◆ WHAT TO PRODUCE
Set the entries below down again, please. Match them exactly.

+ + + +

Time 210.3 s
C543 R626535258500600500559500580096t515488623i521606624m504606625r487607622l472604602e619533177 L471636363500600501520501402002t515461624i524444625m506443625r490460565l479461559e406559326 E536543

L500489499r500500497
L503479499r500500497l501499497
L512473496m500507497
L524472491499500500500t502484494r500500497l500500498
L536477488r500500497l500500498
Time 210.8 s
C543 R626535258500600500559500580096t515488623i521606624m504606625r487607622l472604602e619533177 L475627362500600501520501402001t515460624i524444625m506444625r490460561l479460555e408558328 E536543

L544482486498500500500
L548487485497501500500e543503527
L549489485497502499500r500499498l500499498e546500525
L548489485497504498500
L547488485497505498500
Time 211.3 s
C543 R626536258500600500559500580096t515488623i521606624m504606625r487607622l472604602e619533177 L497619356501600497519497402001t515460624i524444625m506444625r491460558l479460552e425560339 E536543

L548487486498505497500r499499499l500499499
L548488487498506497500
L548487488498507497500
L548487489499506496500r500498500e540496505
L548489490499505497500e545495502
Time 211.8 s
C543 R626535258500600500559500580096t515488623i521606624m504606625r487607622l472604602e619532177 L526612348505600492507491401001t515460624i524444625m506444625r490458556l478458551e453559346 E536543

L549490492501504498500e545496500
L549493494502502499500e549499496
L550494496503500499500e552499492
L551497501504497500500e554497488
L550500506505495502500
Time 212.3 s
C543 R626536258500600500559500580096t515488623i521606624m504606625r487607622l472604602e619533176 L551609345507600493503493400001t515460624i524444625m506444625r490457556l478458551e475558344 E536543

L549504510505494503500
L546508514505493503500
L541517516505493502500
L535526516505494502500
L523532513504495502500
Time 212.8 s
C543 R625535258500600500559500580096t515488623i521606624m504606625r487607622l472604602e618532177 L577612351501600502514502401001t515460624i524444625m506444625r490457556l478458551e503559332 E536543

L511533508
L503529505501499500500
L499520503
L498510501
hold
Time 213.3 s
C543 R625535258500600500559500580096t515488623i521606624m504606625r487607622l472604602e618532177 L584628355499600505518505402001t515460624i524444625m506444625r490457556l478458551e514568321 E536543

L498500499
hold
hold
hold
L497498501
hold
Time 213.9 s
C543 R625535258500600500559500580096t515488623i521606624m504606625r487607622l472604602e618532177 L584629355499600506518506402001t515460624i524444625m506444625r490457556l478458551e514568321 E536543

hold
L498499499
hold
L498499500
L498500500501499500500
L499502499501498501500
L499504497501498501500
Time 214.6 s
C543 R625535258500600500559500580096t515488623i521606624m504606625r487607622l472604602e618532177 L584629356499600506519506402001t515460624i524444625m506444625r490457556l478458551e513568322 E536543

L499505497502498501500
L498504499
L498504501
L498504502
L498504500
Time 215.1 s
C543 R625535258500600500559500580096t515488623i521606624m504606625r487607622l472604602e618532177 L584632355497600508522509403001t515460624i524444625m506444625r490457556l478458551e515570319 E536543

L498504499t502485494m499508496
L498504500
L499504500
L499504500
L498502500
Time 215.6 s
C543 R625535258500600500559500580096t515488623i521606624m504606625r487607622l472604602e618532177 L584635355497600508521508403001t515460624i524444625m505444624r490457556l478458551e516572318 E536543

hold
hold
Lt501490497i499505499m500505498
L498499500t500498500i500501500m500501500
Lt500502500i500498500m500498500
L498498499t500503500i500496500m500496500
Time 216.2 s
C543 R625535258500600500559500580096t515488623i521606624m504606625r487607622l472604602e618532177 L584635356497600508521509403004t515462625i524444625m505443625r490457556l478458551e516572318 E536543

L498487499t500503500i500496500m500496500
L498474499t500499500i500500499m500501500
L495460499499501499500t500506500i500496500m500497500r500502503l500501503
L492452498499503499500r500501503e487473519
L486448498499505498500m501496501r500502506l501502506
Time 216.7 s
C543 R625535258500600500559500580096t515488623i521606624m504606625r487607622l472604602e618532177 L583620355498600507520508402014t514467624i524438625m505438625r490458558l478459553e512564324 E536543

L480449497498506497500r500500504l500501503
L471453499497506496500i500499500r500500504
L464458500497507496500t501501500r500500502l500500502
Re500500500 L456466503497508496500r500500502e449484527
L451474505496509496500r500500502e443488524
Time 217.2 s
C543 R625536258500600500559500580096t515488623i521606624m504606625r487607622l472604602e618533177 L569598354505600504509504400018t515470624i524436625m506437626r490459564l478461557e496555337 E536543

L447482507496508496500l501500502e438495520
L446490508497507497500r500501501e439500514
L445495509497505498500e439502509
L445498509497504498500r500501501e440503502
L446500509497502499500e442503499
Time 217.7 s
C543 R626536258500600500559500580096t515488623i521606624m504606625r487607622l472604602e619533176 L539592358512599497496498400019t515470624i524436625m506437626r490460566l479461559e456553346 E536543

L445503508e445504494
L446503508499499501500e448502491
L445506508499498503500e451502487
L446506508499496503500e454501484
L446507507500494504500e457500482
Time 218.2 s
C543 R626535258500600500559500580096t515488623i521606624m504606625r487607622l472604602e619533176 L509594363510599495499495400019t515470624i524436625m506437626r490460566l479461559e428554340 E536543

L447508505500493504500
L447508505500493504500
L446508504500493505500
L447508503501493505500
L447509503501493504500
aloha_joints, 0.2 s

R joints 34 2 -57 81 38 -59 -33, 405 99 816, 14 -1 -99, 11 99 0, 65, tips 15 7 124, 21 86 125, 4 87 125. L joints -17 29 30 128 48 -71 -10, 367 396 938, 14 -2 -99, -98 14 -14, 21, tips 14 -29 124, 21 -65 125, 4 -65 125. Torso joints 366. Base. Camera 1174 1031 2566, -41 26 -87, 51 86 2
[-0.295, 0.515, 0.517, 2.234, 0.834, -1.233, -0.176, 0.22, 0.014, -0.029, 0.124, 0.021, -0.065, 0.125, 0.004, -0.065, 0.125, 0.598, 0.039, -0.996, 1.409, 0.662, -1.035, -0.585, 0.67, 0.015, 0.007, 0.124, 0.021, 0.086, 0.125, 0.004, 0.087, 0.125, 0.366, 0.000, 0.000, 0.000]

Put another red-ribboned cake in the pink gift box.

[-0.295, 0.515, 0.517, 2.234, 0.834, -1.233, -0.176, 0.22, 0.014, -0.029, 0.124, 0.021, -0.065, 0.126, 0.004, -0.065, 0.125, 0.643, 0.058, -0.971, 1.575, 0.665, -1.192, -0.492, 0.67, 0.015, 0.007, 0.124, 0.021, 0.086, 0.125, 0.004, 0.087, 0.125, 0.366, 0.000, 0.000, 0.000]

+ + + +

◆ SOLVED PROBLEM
Time 210.3 s
C543 R626535258500600500559500580096t515488623i521606624m504606625r487607622l472604602e619533177 L471636363500600501520501402002t515461624i524444625m506443625r490460565l479461559e406559326 E536543

L500489499r500500497
L503479499r500500497l501499497
L512473496m500507497
L524472491499500500500t502484494r500500497l500500498
L536477488r500500497l500500498
Time 210.8 s
C543 R626535258500600500559500580096t515488623i521606624m504606625r487607622l472604602e619533177 L475627362500600501520501402001t515460624i524444625m506444625r490460561l479460555e408558328 E536543

L544482486498500500500
L548487485497501500500e543503527
L549489485497502499500r500499498l500499498e546500525
L548489485497504498500
L547488485497505498500
Time 211.3 s
C543 R626536258500600500559500580096t515488623i521606624m504606625r487607622l472604602e619533177 L497619356501600497519497402001t515460624i524444625m506444625r491460558l479460552e425560339 E536543

L548487486498505497500r499499499l500499499
L548488487498506497500
L548487488498507497500
L548487489499506496500r500498500e540496505
L548489490499505497500e545495502
Time 211.8 s
C543 R626535258500600500559500580096t515488623i521606624m504606625r487607622l472604602e619532177 L526612348505600492507491401001t515460624i524444625m506444625r490458556l478458551e453559346 E536543

L549490492501504498500e545496500
L549493494502502499500e549499496
L550494496503500499500e552499492
L551497501504497500500e554497488
L550500506505495502500
Time 212.3 s
C543 R626536258500600500559500580096t515488623i521606624m504606625r487607622l472604602e619533176 L551609345507600493503493400001t515460624i524444625m506444625r490457556l478458551e475558344 E536543

L549504510505494503500
L546508514505493503500
L541517516505493502500
L535526516505494502500
L523532513504495502500
Time 212.8 s
C543 R625535258500600500559500580096t515488623i521606624m504606625r487607622l472604602e618532177 L577612351501600502514502401001t515460624i524444625m506444625r490457556l478458551e503559332 E536543

L511533508
L503529505501499500500
L499520503
L498510501
hold
Time 213.3 s
C543 R625535258500600500559500580096t515488623i521606624m504606625r487607622l472604602e618532177 L584628355499600505518505402001t515460624i524444625m506444625r490457556l478458551e514568321 E536543

L498500499
hold
hold
hold
L497498501
hold
Time 213.9 s
C543 R625535258500600500559500580096t515488623i521606624m504606625r487607622l472604602e618532177 L584629355499600506518506402001t515460624i524444625m506444625r490457556l478458551e514568321 E536543

hold
L498499499
hold
L498499500
L498500500501499500500
L499502499501498501500
L499504497501498501500
Time 214.6 s
C543 R625535258500600500559500580096t515488623i521606624m504606625r487607622l472604602e618532177 L584629356499600506519506402001t515460624i524444625m506444625r490457556l478458551e513568322 E536543

L499505497502498501500
L498504499
L498504501
L498504502
L498504500
Time 215.1 s
C543 R625535258500600500559500580096t515488623i521606624m504606625r487607622l472604602e618532177 L584632355497600508522509403001t515460624i524444625m506444625r490457556l478458551e515570319 E536543

L498504499t502485494m499508496
L498504500
L499504500
L499504500
L498502500
Time 215.6 s
C543 R625535258500600500559500580096t515488623i521606624m504606625r487607622l472604602e618532177 L584635355497600508521508403001t515460624i524444625m505444624r490457556l478458551e516572318 E536543

hold
hold
Lt501490497i499505499m500505498
L498499500t500498500i500501500m500501500
Lt500502500i500498500m500498500
L498498499t500503500i500496500m500496500
Time 216.2 s
C543 R625535258500600500559500580096t515488623i521606624m504606625r487607622l472604602e618532177 L584635356497600508521509403004t515462625i524444625m505443625r490457556l478458551e516572318 E536543

L498487499t500503500i500496500m500496500
L498474499t500499500i500500499m500501500
L495460499499501499500t500506500i500496500m500497500r500502503l500501503
L492452498499503499500r500501503e487473519
L486448498499505498500m501496501r500502506l501502506
Time 216.7 s
C543 R625535258500600500559500580096t515488623i521606624m504606625r487607622l472604602e618532177 L583620355498600507520508402014t514467624i524438625m505438625r490458558l478459553e512564324 E536543

L480449497498506497500r500500504l500501503
L471453499497506496500i500499500r500500504
L464458500497507496500t501501500r500500502l500500502
Re500500500 L456466503497508496500r500500502e449484527
L451474505496509496500r500500502e443488524
Time 217.2 s
C543 R625536258500600500559500580096t515488623i521606624m504606625r487607622l472604602e618533177 L569598354505600504509504400018t515470624i524436625m506437626r490459564l478461557e496555337 E536543

L447482507496508496500l501500502e438495520
L446490508497507497500r500501501e439500514
L445495509497505498500e439502509
L445498509497504498500r500501501e440503502
L446500509497502499500e442503499
Time 217.7 s
C543 R626536258500600500559500580096t515488623i521606624m504606625r487607622l472604602e619533176 L539592358512599497496498400019t515470624i524436625m506437626r490460566l479461559e456553346 E536543

L445503508e445504494
L446503508499499501500e448502491
L445506508499498503500e451502487
L446506508499496503500e454501484
L446507507500494504500e457500482
Time 218.2 s
C543 R626535258500600500559500580096t515488623i521606624m504606625r487607622l472604602e619533176 L509594363510599495499495400019t515470624i524436625m506437626r490460566l479461559e428554340 E536543

L447508505500493504500
L447508505500493504500
L446508504500493505500
L447508503501493505500
L447509503501493504500
aloha_joints, 0.2 s

R joints 34 2 -57 81 38 -59 -33, 405 99 816, 14 -1 -99, 11 99 0, 65, tips 15 7 124, 21 86 125, 4 87 125. L joints -17 29 30 128 48 -71 -10, 367 396 938, 14 -2 -99, -98 14 -14, 21, tips 14 -29 124, 21 -65 125, 4 -65 125. Torso joints 366. Base. Camera 1174 1031 2566, -41 26 -87, 51 86 2
[-0.295, 0.515, 0.517, 2.234, 0.834, -1.233, -0.176, 0.22, 0.014, -0.029, 0.124, 0.021, -0.065, 0.125, 0.004, -0.065, 0.125, 0.598, 0.039, -0.996, 1.409, 0.662, -1.035, -0.585, 0.67, 0.015, 0.007, 0.124, 0.021, 0.086, 0.125, 0.004, 0.087, 0.125, 0.366, 0.000, 0.000, 0.000]

Put another red-ribboned cake in the pink gift box.

[-0.295, 0.515, 0.517, 2.234, 0.834, -1.233, -0.176, 0.22, 0.014, -0.029, 0.124, 0.021, -0.065, 0.126, 0.004, -0.065, 0.125, 0.643, 0.058, -0.971, 1.575, 0.665, -1.192, -0.492, 0.67, 0.015, 0.007, 0.124, 0.021, 0.086, 0.125, 0.004, 0.087, 0.125, 0.366, 0.000, 0.000, 0.000]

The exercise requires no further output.